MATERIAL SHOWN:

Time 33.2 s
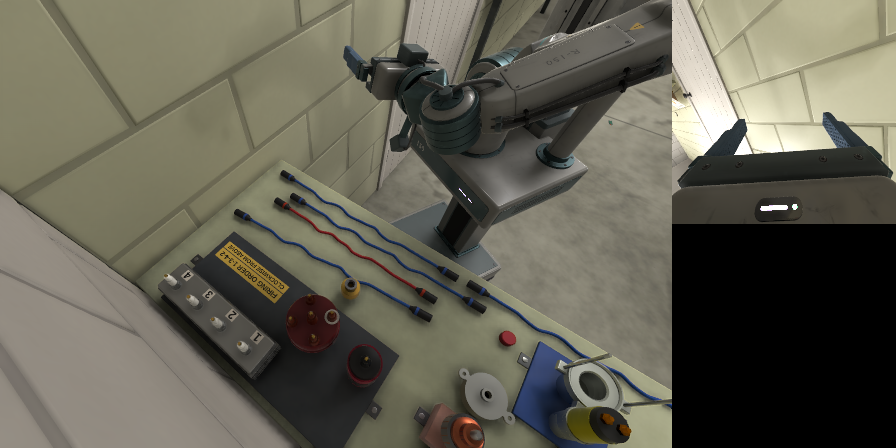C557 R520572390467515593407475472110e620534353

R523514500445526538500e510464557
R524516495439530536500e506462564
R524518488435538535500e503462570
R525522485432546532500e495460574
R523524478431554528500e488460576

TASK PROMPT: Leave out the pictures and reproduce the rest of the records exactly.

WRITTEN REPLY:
Time 33.2 s
C557 R520572390467515593407475472110e620534353

R523514500445526538500e510464557
R524516495439530536500e506462564
R524518488435538535500e503462570
R525522485432546532500e495460574
R523524478431554528500e488460576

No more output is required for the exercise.